Abhijith Ravikumar Puthussery (qaw164)

Here is a link to a sample Logistic Regression model for email spam/ham classification: http://jrmeyer.github.io/tutorial/2016/02/01/TensorFlow-Tutorial.html

Follow the steps in the tutorial and write a Tensorflow program using your cloud ML instance. Questions: a)

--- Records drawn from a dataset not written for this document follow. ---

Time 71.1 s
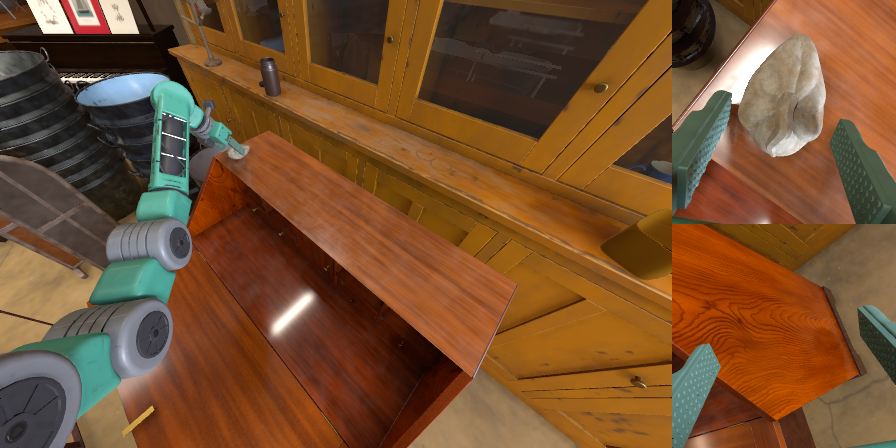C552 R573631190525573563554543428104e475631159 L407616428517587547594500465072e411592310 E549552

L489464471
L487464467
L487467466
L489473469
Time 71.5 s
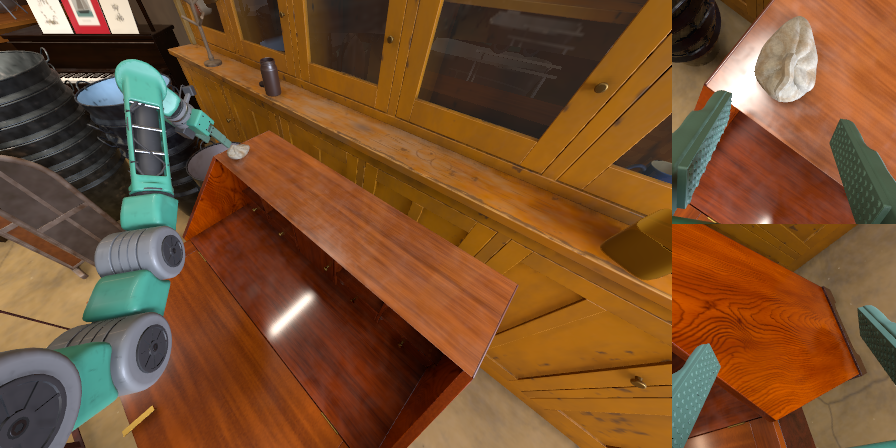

  • What's the best accuracy you get on the test dataset?
  • What's the optimum value of the numEpochs and the learningRate.
  • Plot the error with Matplotlib

b)

  • Add new neural network layers and training the model again. comapre the error function between these two models.

In [11]:
import matplotlib
matplotlib.use('Agg')
from __future__ import division
import tensorflow as tf
import numpy as np
import tarfile
import os
import matplotlib.pyplot as plt
import time
%matplotlib inline


/usr/lib/python3/dist-packages/matplotlib/__init__.py:1175: UserWarning:  This call to matplotlib.use() has no effect
because the backend has already been chosen;
matplotlib.use() must be called *before* pylab, matplotlib.pyplot,
or matplotlib.backends is imported for the first time.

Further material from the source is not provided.